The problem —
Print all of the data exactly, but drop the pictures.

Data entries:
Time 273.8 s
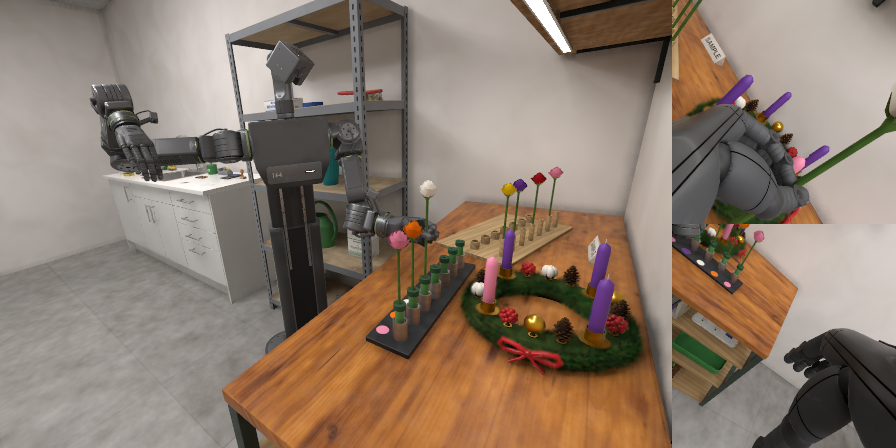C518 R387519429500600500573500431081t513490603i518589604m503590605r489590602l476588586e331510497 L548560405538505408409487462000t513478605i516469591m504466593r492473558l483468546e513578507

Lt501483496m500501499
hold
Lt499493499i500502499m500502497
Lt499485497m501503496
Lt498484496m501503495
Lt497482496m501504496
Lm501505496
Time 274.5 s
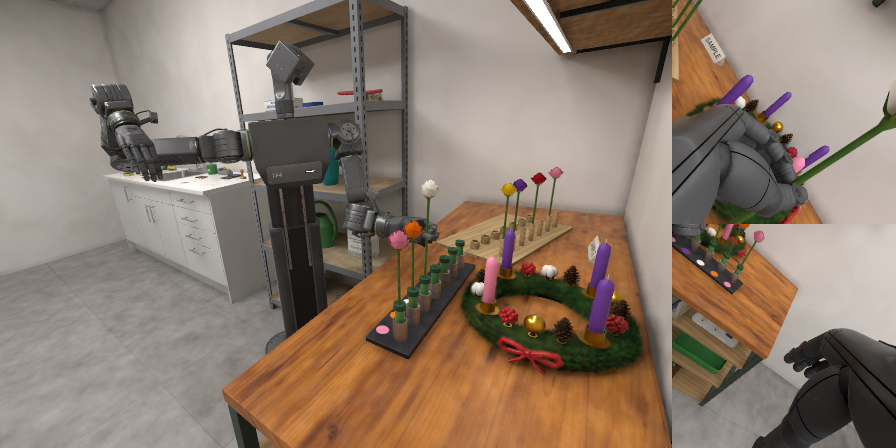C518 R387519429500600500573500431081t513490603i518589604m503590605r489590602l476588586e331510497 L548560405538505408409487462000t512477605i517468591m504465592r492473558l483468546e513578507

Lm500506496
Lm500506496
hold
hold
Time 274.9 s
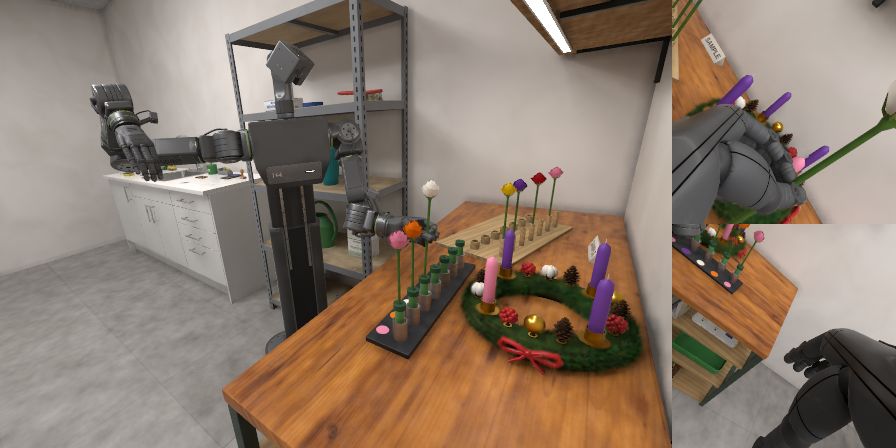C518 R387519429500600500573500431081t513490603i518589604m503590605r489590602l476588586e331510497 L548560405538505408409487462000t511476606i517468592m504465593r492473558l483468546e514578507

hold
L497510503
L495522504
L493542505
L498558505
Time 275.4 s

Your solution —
Time 273.8 s
C518 R387519429500600500573500431081t513490603i518589604m503590605r489590602l476588586e331510497 L548560405538505408409487462000t513478605i516469591m504466593r492473558l483468546e513578507

Lt501483496m500501499
hold
Lt499493499i500502499m500502497
Lt499485497m501503496
Lt498484496m501503495
Lt497482496m501504496
Lm501505496
Time 274.5 s
C518 R387519429500600500573500431081t513490603i518589604m503590605r489590602l476588586e331510497 L548560405538505408409487462000t512477605i517468591m504465592r492473558l483468546e513578507

Lm500506496
Lm500506496
hold
hold
Time 274.9 s
C518 R387519429500600500573500431081t513490603i518589604m503590605r489590602l476588586e331510497 L548560405538505408409487462000t511476606i517468592m504465593r492473558l483468546e514578507

hold
L497510503
L495522504
L493542505
L498558505
Time 275.4 s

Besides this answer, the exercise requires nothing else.